Regular Expressions in Rexx to crack a comma delimited file 
Author Message
 Regular Expressions in Rexx to crack a comma delimited file

Patrick
I started another thread on this topic so it's not buried so deep.  I'm
e{*filter*}d by your contribution on RE's and
Rexx.  This will be a great contribution to the language.
I hope you take my comments as constructive not as criticism.

I currently use comma delimited files (.csv) files to communicate back and
forth between my programs
and Excel.  Hence I don't see every possible permutation of a comma
delimited file.
There will generally be:
1. text strings potentially with spaces and commas.  ex:
"1,2-Dichlorobenzene QA Flag"
2. numbers separated by commas.  ex: 1.0235,22.3,4.5
3. blank fields specified by just commas (even at the end). ex: 1.0235,,4.5,

While there are other possiblities, I don't generally deal with them.  Such
as:
4. A Quoted field within quotes: ex: "this "code " is silly"
5. Rexx's  ability to use single and double quotes. ex: 'this "code"
isn'"'"'t silly'
And finally, I'm not deeply into the Unix world, hence I don't have to mess
with
6. Dealing with the escape "\" symbol.  ex:  "this is \" a quote symbol"

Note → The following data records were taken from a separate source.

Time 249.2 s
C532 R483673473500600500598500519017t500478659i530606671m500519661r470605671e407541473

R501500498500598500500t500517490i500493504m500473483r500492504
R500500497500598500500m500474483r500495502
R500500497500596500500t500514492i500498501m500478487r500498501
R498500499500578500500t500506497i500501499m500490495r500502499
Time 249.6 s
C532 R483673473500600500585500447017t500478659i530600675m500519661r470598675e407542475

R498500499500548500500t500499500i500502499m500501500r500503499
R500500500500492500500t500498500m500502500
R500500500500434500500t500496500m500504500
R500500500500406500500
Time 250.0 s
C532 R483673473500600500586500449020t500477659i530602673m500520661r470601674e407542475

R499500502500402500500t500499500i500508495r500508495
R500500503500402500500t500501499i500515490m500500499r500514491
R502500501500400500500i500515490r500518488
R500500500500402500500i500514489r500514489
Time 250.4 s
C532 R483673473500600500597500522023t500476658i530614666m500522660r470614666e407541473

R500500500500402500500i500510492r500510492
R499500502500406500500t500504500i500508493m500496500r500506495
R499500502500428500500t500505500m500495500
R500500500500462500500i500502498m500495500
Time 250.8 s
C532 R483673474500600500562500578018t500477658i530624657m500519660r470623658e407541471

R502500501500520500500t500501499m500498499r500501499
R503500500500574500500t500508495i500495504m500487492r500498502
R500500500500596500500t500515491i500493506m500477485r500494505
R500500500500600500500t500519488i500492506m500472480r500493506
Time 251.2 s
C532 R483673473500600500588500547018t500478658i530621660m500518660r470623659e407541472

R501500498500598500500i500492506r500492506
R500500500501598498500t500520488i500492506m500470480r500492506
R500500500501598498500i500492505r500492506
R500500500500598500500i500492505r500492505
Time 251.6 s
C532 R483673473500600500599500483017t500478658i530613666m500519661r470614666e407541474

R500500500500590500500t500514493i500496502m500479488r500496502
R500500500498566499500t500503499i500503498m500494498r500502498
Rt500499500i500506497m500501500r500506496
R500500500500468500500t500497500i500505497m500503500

So, getting down to business
Can one use a RE in your new code to crack the string with seven fields
(note the last one is blank):

string = ' Chemical:, "1,2-Dichlorobenzene Value","1,2-Dichlorobenzene QA
Flag",,,1.2345,'

I've tried:
1. fpat.1 is the RE proposed by an AWK book I have and does not work in the
code below.
2. fpat.2 is the RE proposed by the same AWK book for embedded quotes, it
doesn't work also.
and finally
3. fpat.3, which is what you proposed in the last thread.
Now fpat.3 works great on the hard stuff but fails on the seeminly easy
part.
I fails to send out blank fields.  From the defined string it finds:

#1 Chemical:
#2 1,2-Dichlorobenzene Value
#3 1,2-Dichlorobenzene QA Flag
#4 1,2345
it misses three fields: the two blank fields before the 1.2345 and the one
at the end.

Blank fields are an important issue for me because my Excel sheets rarely
fully populated.

--- regina code:

trace '?r'
rcc = rxfuncadd('reloadfuncs', 'rexxre', 'reloadfuncs')
if rcc then fail('load' rxfuncerrmsg())
call reloadfuncs
fpat.1 = ReComp('"[^"]*"|[^,"]*', 'x')
fpat.2 = ReComp('"([^"]|"")*"|[^,"]*', 'x')
fpat.3 = ReComp('"[^"]*"|[^,"]+', 'x')
string = ' Chemical:,"1,2-Dichlorobenzene Value","1,2-Dichlorobenzene QA
Flag",,,1.2345,'
matched = ReParse(fpat.3, somestring, 'vt', 'FIELDS')
  say fields.0 'fields'
  do i = 1 to fields.0
    say "#"i fields.i
    end

REX


% I downloaded Regina and then your rexxre.dll.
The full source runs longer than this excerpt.